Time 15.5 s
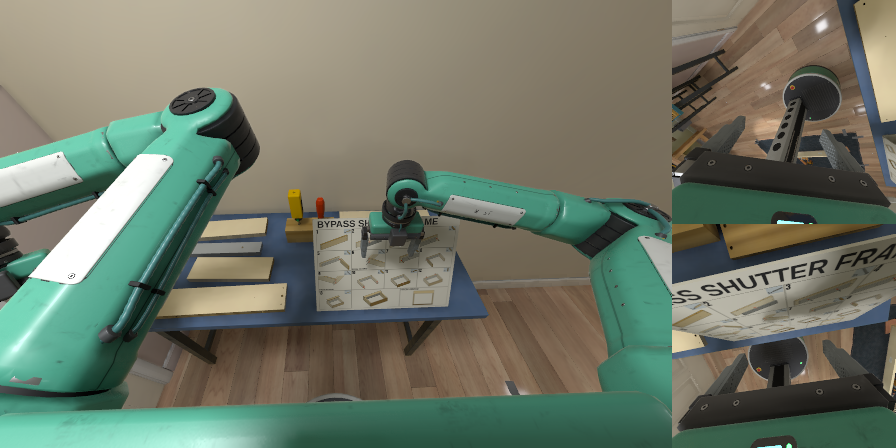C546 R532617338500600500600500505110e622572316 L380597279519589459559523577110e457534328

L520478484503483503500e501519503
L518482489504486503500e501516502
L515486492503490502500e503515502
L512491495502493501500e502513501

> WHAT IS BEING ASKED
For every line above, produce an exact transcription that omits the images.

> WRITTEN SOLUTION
Time 15.5 s
C546 R532617338500600500600500505110e622572316 L380597279519589459559523577110e457534328

L520478484503483503500e501519503
L518482489504486503500e501516502
L515486492503490502500e503515502
L512491495502493501500e502513501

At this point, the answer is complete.